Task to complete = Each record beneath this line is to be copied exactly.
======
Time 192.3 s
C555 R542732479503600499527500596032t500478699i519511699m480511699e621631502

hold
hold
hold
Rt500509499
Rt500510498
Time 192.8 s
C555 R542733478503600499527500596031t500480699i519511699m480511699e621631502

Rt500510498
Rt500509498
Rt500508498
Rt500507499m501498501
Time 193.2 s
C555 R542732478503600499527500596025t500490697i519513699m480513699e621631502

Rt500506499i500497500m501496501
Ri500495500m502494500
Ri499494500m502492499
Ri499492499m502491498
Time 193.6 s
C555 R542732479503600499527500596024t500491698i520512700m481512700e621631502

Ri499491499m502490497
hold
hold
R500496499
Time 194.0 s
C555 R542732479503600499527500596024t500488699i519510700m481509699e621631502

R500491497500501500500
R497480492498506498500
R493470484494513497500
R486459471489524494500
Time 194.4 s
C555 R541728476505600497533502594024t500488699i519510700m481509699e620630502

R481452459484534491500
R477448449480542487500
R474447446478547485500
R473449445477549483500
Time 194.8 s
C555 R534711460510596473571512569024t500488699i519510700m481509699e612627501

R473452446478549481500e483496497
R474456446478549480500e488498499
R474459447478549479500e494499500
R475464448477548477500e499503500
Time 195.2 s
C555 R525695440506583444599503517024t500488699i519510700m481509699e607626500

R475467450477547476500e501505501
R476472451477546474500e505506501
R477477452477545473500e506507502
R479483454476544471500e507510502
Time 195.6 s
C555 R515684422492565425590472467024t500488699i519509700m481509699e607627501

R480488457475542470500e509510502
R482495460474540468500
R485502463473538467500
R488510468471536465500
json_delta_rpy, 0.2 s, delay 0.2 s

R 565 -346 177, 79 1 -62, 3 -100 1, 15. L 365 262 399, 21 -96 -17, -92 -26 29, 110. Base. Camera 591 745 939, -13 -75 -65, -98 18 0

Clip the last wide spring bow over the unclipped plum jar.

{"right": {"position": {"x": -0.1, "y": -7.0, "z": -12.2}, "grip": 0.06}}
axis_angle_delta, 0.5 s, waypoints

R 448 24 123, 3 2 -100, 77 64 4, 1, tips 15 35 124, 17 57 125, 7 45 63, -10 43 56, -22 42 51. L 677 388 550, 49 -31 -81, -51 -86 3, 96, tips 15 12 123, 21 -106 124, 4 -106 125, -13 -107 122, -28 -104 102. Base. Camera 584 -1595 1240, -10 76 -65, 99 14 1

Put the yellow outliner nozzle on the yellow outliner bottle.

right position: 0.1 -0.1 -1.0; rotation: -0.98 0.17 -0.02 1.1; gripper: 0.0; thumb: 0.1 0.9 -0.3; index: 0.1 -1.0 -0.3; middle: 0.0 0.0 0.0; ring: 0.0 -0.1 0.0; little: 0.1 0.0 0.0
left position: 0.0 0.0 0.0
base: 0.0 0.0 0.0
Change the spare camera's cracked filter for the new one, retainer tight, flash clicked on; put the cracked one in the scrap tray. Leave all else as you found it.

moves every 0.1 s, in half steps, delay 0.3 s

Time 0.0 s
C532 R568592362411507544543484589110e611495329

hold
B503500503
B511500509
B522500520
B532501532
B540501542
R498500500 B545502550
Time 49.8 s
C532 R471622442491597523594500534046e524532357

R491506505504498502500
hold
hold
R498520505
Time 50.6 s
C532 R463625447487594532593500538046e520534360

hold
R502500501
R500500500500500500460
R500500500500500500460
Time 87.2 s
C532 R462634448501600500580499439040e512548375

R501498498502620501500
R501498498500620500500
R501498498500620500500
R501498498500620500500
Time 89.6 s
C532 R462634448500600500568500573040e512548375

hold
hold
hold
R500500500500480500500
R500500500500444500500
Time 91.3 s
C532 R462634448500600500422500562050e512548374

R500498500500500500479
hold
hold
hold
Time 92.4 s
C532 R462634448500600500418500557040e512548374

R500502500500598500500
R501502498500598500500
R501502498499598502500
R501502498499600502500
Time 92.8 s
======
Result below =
Time 192.3 s
C555 R542732479503600499527500596032t500478699i519511699m480511699e621631502

hold
hold
hold
Rt500509499
Rt500510498
Time 192.8 s
C555 R542733478503600499527500596031t500480699i519511699m480511699e621631502

Rt500510498
Rt500509498
Rt500508498
Rt500507499m501498501
Time 193.2 s
C555 R542732478503600499527500596025t500490697i519513699m480513699e621631502

Rt500506499i500497500m501496501
Ri500495500m502494500
Ri499494500m502492499
Ri499492499m502491498
Time 193.6 s
C555 R542732479503600499527500596024t500491698i520512700m481512700e621631502

Ri499491499m502490497
hold
hold
R500496499
Time 194.0 s
C555 R542732479503600499527500596024t500488699i519510700m481509699e621631502

R500491497500501500500
R497480492498506498500
R493470484494513497500
R486459471489524494500
Time 194.4 s
C555 R541728476505600497533502594024t500488699i519510700m481509699e620630502

R481452459484534491500
R477448449480542487500
R474447446478547485500
R473449445477549483500
Time 194.8 s
C555 R534711460510596473571512569024t500488699i519510700m481509699e612627501

R473452446478549481500e483496497
R474456446478549480500e488498499
R474459447478549479500e494499500
R475464448477548477500e499503500
Time 195.2 s
C555 R525695440506583444599503517024t500488699i519510700m481509699e607626500

R475467450477547476500e501505501
R476472451477546474500e505506501
R477477452477545473500e506507502
R479483454476544471500e507510502
Time 195.6 s
C555 R515684422492565425590472467024t500488699i519509700m481509699e607627501

R480488457475542470500e509510502
R482495460474540468500
R485502463473538467500
R488510468471536465500
json_delta_rpy, 0.2 s, delay 0.2 s

R 565 -346 177, 79 1 -62, 3 -100 1, 15. L 365 262 399, 21 -96 -17, -92 -26 29, 110. Base. Camera 591 745 939, -13 -75 -65, -98 18 0

Clip the last wide spring bow over the unclipped plum jar.

{"right": {"position": {"x": -0.1, "y": -7.0, "z": -12.2}, "grip": 0.06}}
axis_angle_delta, 0.5 s, waypoints

R 448 24 123, 3 2 -100, 77 64 4, 1, tips 15 35 124, 17 57 125, 7 45 63, -10 43 56, -22 42 51. L 677 388 550, 49 -31 -81, -51 -86 3, 96, tips 15 12 123, 21 -106 124, 4 -106 125, -13 -107 122, -28 -104 102. Base. Camera 584 -1595 1240, -10 76 -65, 99 14 1

Put the yellow outliner nozzle on the yellow outliner bottle.

right position: 0.1 -0.1 -1.0; rotation: -0.98 0.17 -0.02 1.1; gripper: 0.0; thumb: 0.1 0.9 -0.3; index: 0.1 -1.0 -0.3; middle: 0.0 0.0 0.0; ring: 0.0 -0.1 0.0; little: 0.1 0.0 0.0
left position: 0.0 0.0 0.0
base: 0.0 0.0 0.0
Change the spare camera's cracked filter for the new one, retainer tight, flash clicked on; put the cracked one in the scrap tray. Leave all else as you found it.

moves every 0.1 s, in half steps, delay 0.3 s

Time 0.0 s
C532 R568592362411507544543484589110e611495329

hold
B503500503
B511500509
B522500520
B532501532
B540501542
R498500500 B545502550
Time 49.8 s
C532 R471622442491597523594500534046e524532357

R491506505504498502500
hold
hold
R498520505
Time 50.6 s
C532 R463625447487594532593500538046e520534360

hold
R502500501
R500500500500500500460
R500500500500500500460
Time 87.2 s
C532 R462634448501600500580499439040e512548375

R501498498502620501500
R501498498500620500500
R501498498500620500500
R501498498500620500500
Time 89.6 s
C532 R462634448500600500568500573040e512548375

hold
hold
hold
R500500500500480500500
R500500500500444500500
Time 91.3 s
C532 R462634448500600500422500562050e512548374

R500498500500500500479
hold
hold
hold
Time 92.4 s
C532 R462634448500600500418500557040e512548374

R500502500500598500500
R501502498500598500500
R501502498499598502500
R501502498499600502500
Time 92.8 s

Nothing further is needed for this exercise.